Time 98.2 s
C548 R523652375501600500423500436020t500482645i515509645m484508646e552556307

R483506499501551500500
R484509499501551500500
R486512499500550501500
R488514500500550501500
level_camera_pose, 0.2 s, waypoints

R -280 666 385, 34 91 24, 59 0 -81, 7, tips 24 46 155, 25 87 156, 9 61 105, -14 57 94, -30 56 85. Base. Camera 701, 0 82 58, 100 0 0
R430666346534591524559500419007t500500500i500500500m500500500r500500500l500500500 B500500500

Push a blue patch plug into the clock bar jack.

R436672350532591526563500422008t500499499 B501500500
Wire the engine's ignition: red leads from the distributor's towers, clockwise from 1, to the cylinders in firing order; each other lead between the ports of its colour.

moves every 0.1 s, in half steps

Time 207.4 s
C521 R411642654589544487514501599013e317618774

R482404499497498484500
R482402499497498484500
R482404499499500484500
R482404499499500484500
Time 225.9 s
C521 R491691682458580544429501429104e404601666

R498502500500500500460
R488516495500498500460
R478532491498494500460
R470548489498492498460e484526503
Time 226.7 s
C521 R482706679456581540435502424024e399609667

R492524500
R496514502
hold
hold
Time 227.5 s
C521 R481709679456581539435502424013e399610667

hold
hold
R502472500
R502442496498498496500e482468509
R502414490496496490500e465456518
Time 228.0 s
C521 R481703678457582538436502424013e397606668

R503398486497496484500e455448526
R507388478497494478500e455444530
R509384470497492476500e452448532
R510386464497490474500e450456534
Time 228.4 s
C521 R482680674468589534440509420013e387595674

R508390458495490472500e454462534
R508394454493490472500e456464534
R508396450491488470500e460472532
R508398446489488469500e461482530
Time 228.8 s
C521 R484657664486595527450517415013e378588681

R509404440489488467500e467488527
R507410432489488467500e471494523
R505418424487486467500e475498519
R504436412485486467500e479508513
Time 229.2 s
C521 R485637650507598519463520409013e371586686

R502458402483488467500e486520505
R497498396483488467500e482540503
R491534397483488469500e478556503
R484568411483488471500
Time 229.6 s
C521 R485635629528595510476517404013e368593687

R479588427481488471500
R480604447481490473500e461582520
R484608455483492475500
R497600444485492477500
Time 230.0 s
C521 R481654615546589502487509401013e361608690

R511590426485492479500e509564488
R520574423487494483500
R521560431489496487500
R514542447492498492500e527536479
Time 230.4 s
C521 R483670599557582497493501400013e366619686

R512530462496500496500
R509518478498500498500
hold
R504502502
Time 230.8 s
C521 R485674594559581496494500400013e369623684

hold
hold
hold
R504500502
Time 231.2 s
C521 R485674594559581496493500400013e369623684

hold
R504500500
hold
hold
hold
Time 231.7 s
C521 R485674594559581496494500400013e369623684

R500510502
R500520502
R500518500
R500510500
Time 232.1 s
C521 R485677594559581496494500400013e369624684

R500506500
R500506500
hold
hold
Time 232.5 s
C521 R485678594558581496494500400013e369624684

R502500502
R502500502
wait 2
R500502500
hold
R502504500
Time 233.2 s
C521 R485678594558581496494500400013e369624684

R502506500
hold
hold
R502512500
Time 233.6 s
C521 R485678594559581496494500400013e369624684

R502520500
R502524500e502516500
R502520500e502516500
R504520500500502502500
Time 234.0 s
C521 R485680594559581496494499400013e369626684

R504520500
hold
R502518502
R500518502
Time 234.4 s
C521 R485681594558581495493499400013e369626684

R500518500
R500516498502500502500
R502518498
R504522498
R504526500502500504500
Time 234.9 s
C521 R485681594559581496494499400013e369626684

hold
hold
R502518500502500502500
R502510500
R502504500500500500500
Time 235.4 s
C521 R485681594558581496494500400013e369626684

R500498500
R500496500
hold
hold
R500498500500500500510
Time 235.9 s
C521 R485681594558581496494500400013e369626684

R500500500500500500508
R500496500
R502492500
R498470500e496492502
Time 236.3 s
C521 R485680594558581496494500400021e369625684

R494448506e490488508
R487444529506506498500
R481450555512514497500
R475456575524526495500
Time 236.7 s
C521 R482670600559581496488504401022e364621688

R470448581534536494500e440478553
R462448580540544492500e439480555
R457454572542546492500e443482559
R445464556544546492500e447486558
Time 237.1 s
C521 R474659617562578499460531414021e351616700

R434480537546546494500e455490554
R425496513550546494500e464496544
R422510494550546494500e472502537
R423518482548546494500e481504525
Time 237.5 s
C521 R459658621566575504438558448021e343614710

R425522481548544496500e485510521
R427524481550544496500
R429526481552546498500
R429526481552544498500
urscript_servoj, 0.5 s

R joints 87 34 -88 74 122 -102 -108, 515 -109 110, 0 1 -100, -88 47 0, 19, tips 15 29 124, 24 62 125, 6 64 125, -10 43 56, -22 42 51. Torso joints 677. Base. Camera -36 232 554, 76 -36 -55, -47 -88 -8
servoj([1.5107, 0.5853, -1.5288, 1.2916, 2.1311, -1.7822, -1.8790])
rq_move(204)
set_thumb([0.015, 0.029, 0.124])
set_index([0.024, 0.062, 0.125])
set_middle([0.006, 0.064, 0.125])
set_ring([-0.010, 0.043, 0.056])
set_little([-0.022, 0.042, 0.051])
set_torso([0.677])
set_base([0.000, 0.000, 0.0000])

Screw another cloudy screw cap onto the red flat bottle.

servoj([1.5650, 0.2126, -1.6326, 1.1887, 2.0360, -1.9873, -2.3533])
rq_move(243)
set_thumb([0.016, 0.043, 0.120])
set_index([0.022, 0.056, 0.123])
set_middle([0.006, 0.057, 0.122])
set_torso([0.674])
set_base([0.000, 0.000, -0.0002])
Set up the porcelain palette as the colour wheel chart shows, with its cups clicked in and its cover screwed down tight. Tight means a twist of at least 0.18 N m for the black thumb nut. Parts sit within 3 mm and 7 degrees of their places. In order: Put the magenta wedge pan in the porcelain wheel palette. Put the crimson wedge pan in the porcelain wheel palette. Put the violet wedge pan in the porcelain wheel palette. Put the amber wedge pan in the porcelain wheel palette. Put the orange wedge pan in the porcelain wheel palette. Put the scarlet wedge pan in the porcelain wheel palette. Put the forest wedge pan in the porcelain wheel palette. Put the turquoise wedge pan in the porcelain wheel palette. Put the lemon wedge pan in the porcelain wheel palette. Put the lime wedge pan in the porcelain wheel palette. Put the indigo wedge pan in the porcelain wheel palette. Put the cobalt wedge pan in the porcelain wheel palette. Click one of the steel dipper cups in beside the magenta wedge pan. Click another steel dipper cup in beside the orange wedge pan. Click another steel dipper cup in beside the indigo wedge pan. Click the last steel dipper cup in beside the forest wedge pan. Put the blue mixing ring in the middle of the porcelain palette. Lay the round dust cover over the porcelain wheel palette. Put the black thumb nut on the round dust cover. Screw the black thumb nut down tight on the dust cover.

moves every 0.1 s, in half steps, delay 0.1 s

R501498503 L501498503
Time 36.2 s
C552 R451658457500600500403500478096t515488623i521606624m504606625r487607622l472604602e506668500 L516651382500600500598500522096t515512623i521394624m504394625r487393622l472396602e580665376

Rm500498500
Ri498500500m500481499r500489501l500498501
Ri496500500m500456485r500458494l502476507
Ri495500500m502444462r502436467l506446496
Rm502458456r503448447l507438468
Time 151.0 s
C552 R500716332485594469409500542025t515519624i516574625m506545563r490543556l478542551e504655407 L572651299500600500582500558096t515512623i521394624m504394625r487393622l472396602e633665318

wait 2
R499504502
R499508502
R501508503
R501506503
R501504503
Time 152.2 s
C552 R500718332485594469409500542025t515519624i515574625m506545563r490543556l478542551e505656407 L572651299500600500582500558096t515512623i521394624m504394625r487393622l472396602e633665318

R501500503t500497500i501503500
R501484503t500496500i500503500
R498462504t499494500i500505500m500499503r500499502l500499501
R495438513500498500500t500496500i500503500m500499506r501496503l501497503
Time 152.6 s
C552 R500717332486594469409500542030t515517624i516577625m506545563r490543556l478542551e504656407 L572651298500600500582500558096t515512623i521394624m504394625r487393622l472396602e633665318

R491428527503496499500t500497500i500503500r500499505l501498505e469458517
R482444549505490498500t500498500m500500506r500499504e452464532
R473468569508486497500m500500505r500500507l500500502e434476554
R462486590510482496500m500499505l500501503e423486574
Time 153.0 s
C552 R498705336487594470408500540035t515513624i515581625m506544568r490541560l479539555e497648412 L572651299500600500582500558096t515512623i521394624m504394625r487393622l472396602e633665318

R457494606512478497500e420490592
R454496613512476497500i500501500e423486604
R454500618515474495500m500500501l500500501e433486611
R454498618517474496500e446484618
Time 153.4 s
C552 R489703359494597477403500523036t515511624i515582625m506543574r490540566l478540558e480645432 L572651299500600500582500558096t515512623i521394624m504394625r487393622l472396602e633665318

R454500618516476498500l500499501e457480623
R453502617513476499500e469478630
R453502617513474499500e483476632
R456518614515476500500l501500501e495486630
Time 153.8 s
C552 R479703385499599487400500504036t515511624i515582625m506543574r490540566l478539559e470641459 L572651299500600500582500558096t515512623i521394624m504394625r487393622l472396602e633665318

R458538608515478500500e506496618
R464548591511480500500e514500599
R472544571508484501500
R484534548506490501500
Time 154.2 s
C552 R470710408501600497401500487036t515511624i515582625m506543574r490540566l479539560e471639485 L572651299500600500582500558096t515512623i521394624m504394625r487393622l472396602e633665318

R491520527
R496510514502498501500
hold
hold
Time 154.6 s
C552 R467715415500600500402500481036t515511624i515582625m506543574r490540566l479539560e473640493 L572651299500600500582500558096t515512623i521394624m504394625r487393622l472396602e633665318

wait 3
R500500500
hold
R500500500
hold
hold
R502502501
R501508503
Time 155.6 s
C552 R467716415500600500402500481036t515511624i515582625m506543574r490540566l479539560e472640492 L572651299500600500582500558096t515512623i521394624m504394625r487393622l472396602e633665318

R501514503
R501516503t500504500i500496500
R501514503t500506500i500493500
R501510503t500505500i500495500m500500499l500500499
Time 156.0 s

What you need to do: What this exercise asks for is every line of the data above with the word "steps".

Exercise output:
moves every 0.1 s, in half steps
moves every 0.1 s, in half steps, delay 0.1 s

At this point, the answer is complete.